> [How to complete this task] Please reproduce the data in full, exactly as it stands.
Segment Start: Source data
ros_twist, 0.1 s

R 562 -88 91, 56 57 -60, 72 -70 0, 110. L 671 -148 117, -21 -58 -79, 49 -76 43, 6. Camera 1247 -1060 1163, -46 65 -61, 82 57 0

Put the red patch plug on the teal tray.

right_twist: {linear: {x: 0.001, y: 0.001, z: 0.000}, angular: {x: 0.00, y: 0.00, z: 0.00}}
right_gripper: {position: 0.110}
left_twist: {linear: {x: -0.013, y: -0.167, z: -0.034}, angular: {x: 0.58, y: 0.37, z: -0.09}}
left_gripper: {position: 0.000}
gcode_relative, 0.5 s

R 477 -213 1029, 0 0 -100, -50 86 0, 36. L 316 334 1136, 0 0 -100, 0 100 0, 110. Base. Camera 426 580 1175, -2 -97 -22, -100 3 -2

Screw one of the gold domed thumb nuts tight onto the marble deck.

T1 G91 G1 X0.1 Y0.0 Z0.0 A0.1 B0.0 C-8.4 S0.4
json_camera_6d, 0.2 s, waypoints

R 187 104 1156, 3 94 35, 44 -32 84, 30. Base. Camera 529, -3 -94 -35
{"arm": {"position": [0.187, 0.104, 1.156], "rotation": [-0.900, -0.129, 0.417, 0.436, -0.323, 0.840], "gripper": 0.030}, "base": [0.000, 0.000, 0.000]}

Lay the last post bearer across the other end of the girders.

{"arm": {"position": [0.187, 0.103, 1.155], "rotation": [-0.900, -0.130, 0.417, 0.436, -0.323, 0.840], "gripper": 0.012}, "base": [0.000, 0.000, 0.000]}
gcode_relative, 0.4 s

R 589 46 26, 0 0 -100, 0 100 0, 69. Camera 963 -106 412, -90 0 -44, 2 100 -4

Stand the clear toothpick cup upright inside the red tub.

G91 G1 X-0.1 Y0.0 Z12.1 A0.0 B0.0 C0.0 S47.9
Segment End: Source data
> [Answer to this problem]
ros_twist, 0.1 s

R 562 -88 91, 56 57 -60, 72 -70 0, 110. L 671 -148 117, -21 -58 -79, 49 -76 43, 6. Camera 1247 -1060 1163, -46 65 -61, 82 57 0

Put the red patch plug on the teal tray.

right_twist: {linear: {x: 0.001, y: 0.001, z: 0.000}, angular: {x: 0.00, y: 0.00, z: 0.00}}
right_gripper: {position: 0.110}
left_twist: {linear: {x: -0.013, y: -0.167, z: -0.034}, angular: {x: 0.58, y: 0.37, z: -0.09}}
left_gripper: {position: 0.000}
gcode_relative, 0.5 s

R 477 -213 1029, 0 0 -100, -50 86 0, 36. L 316 334 1136, 0 0 -100, 0 100 0, 110. Base. Camera 426 580 1175, -2 -97 -22, -100 3 -2

Screw one of the gold domed thumb nuts tight onto the marble deck.

T1 G91 G1 X0.1 Y0.0 Z0.0 A0.1 B0.0 C-8.4 S0.4
json_camera_6d, 0.2 s, waypoints

R 187 104 1156, 3 94 35, 44 -32 84, 30. Base. Camera 529, -3 -94 -35
{"arm": {"position": [0.187, 0.104, 1.156], "rotation": [-0.900, -0.129, 0.417, 0.436, -0.323, 0.840], "gripper": 0.030}, "base": [0.000, 0.000, 0.000]}

Lay the last post bearer across the other end of the girders.

{"arm": {"position": [0.187, 0.103, 1.155], "rotation": [-0.900, -0.130, 0.417, 0.436, -0.323, 0.840], "gripper": 0.012}, "base": [0.000, 0.000, 0.000]}
gcode_relative, 0.4 s

R 589 46 26, 0 0 -100, 0 100 0, 69. Camera 963 -106 412, -90 0 -44, 2 100 -4

Stand the clear toothpick cup upright inside the red tub.

G91 G1 X-0.1 Y0.0 Z12.1 A0.0 B0.0 C0.0 S47.9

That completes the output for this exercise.